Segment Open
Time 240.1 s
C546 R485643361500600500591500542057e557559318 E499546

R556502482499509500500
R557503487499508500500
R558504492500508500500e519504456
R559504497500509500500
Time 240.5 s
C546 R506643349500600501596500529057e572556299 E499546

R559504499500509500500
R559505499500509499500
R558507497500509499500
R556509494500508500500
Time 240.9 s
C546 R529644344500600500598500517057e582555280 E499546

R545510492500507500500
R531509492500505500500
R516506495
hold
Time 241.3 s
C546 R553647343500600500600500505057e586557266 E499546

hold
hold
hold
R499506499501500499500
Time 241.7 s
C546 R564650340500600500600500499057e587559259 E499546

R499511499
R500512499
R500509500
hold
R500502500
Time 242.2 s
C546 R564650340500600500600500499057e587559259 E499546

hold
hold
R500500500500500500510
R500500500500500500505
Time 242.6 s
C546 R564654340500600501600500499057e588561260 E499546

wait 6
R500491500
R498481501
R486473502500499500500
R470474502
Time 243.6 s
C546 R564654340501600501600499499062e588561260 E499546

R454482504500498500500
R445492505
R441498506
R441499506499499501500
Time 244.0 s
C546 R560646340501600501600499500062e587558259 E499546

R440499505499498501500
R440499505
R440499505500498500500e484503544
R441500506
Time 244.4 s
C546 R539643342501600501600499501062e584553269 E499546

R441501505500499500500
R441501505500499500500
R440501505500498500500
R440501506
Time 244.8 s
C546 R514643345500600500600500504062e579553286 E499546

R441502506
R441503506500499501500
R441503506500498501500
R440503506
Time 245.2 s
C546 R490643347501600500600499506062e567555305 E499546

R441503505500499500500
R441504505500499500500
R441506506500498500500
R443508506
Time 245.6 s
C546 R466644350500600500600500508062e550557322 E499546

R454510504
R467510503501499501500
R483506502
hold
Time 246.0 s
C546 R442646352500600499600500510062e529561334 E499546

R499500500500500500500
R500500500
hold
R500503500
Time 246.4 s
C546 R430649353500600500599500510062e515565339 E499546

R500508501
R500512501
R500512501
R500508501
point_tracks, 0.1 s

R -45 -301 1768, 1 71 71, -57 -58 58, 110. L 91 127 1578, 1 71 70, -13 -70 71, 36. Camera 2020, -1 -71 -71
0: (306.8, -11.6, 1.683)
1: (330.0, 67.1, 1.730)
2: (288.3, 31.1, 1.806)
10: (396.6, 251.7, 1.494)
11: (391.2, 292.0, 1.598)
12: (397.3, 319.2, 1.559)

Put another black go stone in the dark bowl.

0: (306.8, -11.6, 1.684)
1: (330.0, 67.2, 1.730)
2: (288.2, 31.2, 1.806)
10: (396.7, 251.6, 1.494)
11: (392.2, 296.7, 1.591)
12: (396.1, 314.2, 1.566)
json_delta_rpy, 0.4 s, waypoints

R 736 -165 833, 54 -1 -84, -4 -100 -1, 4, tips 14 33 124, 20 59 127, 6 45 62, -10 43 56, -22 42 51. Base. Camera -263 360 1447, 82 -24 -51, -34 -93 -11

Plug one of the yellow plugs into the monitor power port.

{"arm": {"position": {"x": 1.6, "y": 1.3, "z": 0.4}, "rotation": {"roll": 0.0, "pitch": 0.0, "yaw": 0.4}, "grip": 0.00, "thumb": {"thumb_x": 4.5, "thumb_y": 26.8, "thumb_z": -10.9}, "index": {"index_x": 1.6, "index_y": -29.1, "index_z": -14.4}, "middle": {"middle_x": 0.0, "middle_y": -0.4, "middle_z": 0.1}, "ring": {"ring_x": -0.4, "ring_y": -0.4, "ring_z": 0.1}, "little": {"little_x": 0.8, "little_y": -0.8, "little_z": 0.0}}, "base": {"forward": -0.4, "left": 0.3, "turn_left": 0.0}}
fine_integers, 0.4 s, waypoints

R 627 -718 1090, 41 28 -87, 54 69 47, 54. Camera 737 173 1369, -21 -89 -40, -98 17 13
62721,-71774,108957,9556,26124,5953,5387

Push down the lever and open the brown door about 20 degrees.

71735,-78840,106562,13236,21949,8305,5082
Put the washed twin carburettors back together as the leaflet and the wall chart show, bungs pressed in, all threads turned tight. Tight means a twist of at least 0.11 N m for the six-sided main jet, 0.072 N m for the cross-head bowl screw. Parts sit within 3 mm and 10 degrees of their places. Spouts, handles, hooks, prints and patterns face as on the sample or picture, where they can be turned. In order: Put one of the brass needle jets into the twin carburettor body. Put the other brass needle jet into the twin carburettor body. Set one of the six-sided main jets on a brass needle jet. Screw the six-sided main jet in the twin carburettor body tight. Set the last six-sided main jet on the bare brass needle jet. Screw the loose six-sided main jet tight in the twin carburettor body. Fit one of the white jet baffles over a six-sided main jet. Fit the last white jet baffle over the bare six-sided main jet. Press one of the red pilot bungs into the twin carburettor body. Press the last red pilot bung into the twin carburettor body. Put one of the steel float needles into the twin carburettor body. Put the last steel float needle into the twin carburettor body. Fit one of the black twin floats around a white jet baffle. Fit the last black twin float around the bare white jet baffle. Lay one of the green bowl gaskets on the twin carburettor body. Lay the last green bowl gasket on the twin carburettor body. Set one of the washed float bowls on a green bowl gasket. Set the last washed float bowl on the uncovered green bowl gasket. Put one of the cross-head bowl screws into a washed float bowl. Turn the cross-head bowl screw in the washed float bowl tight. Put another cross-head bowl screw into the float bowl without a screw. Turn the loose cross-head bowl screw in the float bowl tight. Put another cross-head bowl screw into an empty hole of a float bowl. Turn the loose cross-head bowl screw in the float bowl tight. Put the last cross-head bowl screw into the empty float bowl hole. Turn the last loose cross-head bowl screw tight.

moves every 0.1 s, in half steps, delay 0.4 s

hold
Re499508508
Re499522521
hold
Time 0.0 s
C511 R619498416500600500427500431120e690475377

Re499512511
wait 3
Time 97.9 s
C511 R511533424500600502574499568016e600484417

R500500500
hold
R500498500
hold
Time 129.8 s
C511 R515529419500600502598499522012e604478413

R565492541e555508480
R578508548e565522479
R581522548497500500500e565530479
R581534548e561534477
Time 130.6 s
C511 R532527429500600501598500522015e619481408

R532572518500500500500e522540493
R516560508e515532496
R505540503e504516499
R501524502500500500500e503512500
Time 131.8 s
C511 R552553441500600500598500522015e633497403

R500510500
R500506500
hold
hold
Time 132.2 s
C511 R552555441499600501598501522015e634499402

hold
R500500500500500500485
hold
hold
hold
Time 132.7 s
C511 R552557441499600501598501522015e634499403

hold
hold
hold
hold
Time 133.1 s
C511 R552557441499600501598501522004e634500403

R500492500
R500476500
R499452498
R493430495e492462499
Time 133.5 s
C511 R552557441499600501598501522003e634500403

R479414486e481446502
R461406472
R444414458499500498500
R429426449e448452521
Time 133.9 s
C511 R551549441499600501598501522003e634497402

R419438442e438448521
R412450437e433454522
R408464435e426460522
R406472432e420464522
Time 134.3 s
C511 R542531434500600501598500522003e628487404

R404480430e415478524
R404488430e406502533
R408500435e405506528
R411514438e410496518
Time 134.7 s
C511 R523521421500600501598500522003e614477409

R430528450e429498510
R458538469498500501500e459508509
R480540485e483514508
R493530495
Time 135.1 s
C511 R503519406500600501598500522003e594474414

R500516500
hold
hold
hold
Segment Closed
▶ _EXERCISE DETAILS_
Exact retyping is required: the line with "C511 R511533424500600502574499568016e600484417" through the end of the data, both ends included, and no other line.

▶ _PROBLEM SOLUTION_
C511 R511533424500600502574499568016e600484417

R500500500
hold
R500498500
hold
Time 129.8 s
C511 R515529419500600502598499522012e604478413

R565492541e555508480
R578508548e565522479
R581522548497500500500e565530479
R581534548e561534477
Time 130.6 s
C511 R532527429500600501598500522015e619481408

R532572518500500500500e522540493
R516560508e515532496
R505540503e504516499
R501524502500500500500e503512500
Time 131.8 s
C511 R552553441500600500598500522015e633497403

R500510500
R500506500
hold
hold
Time 132.2 s
C511 R552555441499600501598501522015e634499402

hold
R500500500500500500485
hold
hold
hold
Time 132.7 s
C511 R552557441499600501598501522015e634499403

hold
hold
hold
hold
Time 133.1 s
C511 R552557441499600501598501522004e634500403

R500492500
R500476500
R499452498
R493430495e492462499
Time 133.5 s
C511 R552557441499600501598501522003e634500403

R479414486e481446502
R461406472
R444414458499500498500
R429426449e448452521
Time 133.9 s
C511 R551549441499600501598501522003e634497402

R419438442e438448521
R412450437e433454522
R408464435e426460522
R406472432e420464522
Time 134.3 s
C511 R542531434500600501598500522003e628487404

R404480430e415478524
R404488430e406502533
R408500435e405506528
R411514438e410496518
Time 134.7 s
C511 R523521421500600501598500522003e614477409

R430528450e429498510
R458538469498500501500e459508509
R480540485e483514508
R493530495
Time 135.1 s
C511 R503519406500600501598500522003e594474414

R500516500
hold
hold
hold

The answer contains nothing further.